I wonder why the following wouldn't work for the last problem: The No of permutations is 9P5/3! (since there are 3 As). Therefore the number of combinations must be 9P5/(3!*5!) since there are 5 'places'. This gives 21, quite far from 56. Any insight would be appreciated :)
Your videos are amazing i would like to know if there are words that appear most of the time that help to differentiate weather the question requires your knowledge on combination or permutation and if they are i would like to know those words under the cie As and A level Statistics Thank you very much.
Could somebody explain to me why we can't apply the nCr formula but have to consider each event separately? Why would the formula fail to capture the events: 1) one A, 2) two As, 3) three As ??
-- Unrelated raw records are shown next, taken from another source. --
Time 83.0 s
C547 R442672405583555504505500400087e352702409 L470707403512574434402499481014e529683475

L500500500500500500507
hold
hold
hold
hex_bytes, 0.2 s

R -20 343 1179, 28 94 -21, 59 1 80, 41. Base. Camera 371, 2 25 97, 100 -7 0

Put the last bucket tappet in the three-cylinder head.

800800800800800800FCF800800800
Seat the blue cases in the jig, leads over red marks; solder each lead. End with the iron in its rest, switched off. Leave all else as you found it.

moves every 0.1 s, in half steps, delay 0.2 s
It's because if we didn't treat them separately we would be counting all the As as distinct and as a result would count a bunch of non-distinct selections. E.g. A1 A2 D V T would be counted as distinct from A2 A1 D V T.
If we didn't consider the As separately it would be as if we treated them all as distinct letters. E.g. the combo A1,D,V,N,T would be counted separately from A2, D,V,N,T . Get it?
you broke it up into parts depending on the number of A's in the word, and then put the A in the "first" letter slot, surely there is a possibility that the A could be in any of the other slots? meaning you would have to multiply by a further 5C1
Not at all. It is a combinations problem and in any group of A's I considered, irrespective of the position of the A's there would be one combination of these. It is the remaining letters that matter. Try and write out all the combinations say for the 3 A's and you will most probably see more clearly the point I am trying to make.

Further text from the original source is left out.